# Learning the ground state of a non-stoquastic quantum Hamiltonian in a rugged neural network landscape

### Submission summary

 Authors (as Contributors): Marin Bukov · Markus Schmitt
Submission information
Date submitted: 2020-11-27 10:59
Submitted by: Bukov, Marin
Submitted to: SciPost Physics
Ontological classification
Specialties:
• Condensed Matter Physics - Computational
Approaches: Theoretical, Computational

### Abstract

Strongly interacting quantum systems described by non-stoquastic Hamiltonians exhibit rich low-temperature physics. Yet, their study poses a formidable challenge, even for state-of-the-art numerical techniques. Here, we investigate systematically the performance of a class of universal variational wave-functions based on artificial neural networks, by considering the frustrated spin-$1/2$ $J_1-J_2$ Heisenberg model on the square lattice. Focusing on neural network architectures without physics-informed input, we argue in favor of using an ansatz consisting of two decoupled real-valued networks, one for the amplitude and the other for the phase of the variational wavefunction. By introducing concrete mitigation strategies against inherent numerical instabilities in the stochastic reconfiguration algorithm we obtain a variational energy comparable to that reported recently with neural networks that incorporate knowledge about the physical system. Through a detailed analysis of the individual components of the algorithm, we conclude that the rugged nature of the energy landscape constitutes the major obstacle in finding a satisfactory approximation to the ground state wavefunction, and prevents learning the correct sign structure. In particular, we show that in the present setup the neural network expressivity and Monte Carlo sampling are not primary limiting factors.

###### Current status:
Has been resubmitted

### Submission & Refereeing History

Resubmission 2011.11214v2 on 13 April 2021

Submission 2011.11214v1 on 27 November 2020

## Reports on this Submission

### Report 2 by Giuseppe Carleo on 2021-2-9 (Invited Report)

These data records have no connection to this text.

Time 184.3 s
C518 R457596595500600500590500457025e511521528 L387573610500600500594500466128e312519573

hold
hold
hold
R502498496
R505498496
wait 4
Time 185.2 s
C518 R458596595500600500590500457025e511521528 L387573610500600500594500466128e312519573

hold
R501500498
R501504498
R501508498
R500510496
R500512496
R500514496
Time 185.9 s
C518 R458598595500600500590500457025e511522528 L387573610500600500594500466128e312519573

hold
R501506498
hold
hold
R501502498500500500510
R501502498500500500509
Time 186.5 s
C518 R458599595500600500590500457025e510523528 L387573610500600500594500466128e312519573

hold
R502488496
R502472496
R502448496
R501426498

• Cite as: Giuseppe Carleo, Report on arXiv:2011.11214v1, delivered 2021-02-09, doi: 10.21468/SciPost.Report.2523

### Strengths

Clear and detailed account of numerical experiments
Innovative techniques to improve optimization of neural quantum states
Insight in numerical instability

None to report

### Report

This work is a very interesting study of frustrated models with neural quantum states, and highlights some very important technical aspects and challenges of these variational studies.

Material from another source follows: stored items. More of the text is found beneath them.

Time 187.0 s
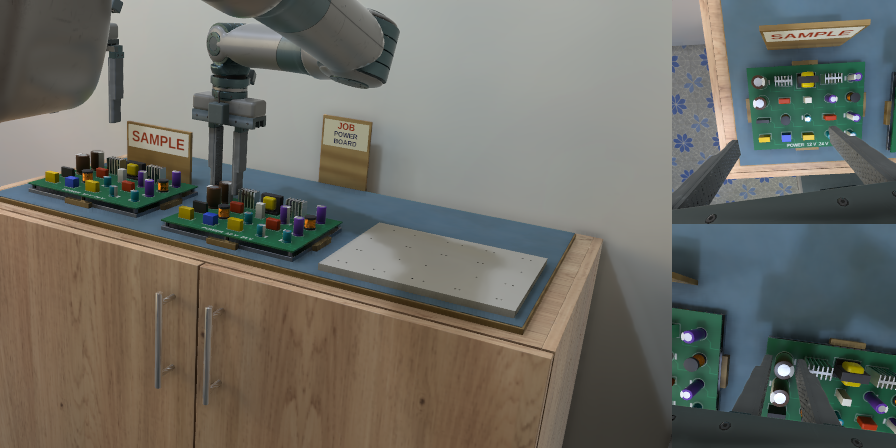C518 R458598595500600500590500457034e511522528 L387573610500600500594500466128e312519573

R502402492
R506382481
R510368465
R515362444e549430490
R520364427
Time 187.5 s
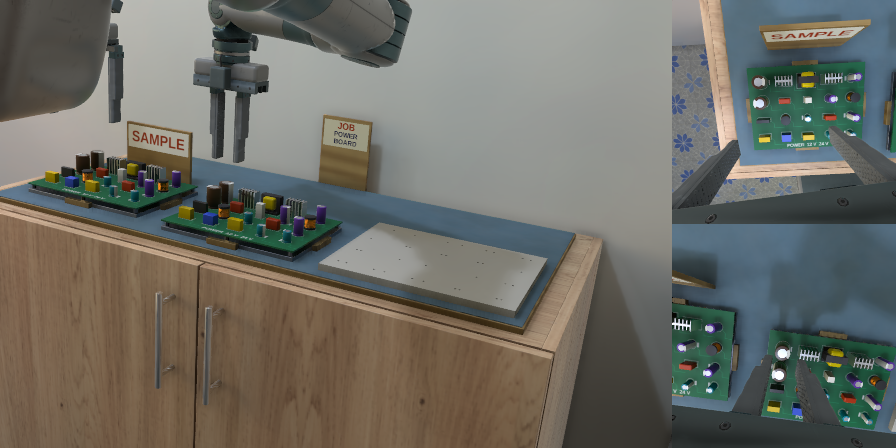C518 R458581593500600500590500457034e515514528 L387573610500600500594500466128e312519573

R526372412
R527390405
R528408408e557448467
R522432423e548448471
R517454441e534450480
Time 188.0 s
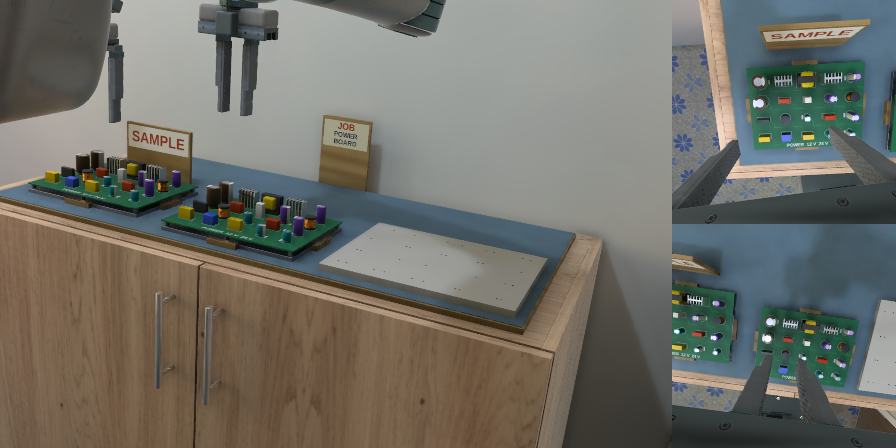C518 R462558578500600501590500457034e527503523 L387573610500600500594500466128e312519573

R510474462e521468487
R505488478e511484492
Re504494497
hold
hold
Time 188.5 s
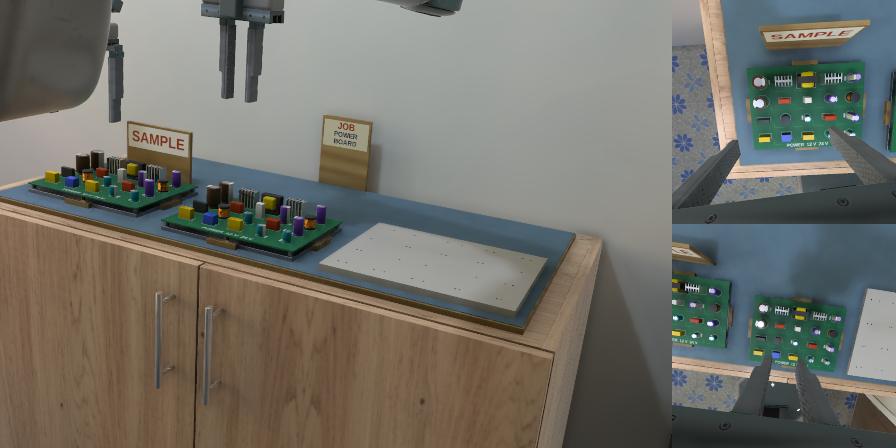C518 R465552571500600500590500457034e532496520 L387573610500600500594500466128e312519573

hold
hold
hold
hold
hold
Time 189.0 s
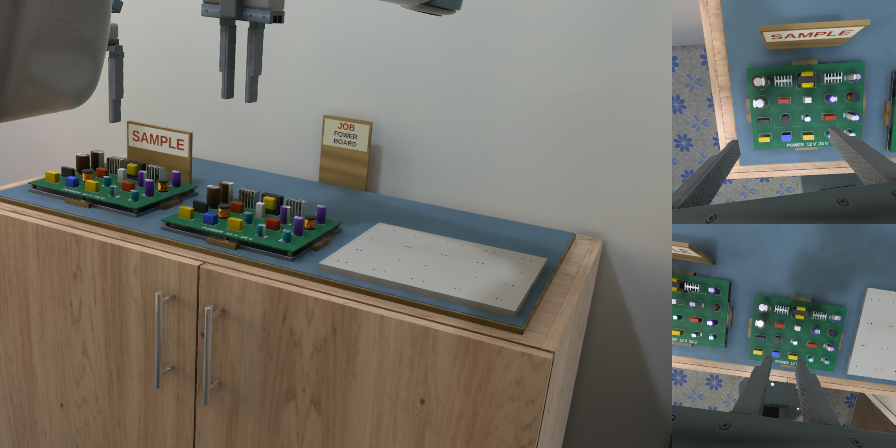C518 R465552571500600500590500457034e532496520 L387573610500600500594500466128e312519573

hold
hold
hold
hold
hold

The paper is very well written and it is a trove of precious technical details and novel parameterization strategies that will help the community mover forward in this fast-developing field.

I do not have any "blocking" remarks and I recommend to publish the paper, essentially, as it is. I just have a few optional remarks the authors might want to address:

1. Recent works (starting from https://journals.aps.org/prresearch/abstract/10.1103/PhysRevResearch.2.033075 ) have shown that separately optimizing the sign and the amplitudes is beneficial in getting robust results (see also this recent work with an alternated optimization strategy https://arxiv.org/abs/2101.08787 ). In this regard, I find the "partial learning" experiments done in this work quite interesting but also hard to understand (at least , for me!). What is the neural network architecture/ size used in the partial learning? Maybe it is written in the text but I could not find it. If the exact sign structure is taken, is there a significative dependence on the network size?

2. Something I believe it would be nice to discuss more is the role of symmetries in improving the optimization landscape. For example, it is quite remarkable that a very simple, shallow RBM (purely holomorphic!) has obtained significantly improved results over the CNN (and DMRG) at the infamous J_2/J_1=0.5 https://iopscience.iop.org/article/10.1088/1361-648X/abe268/meta . Do the authors have insight on why this might be the case, in light also of their more general understanding?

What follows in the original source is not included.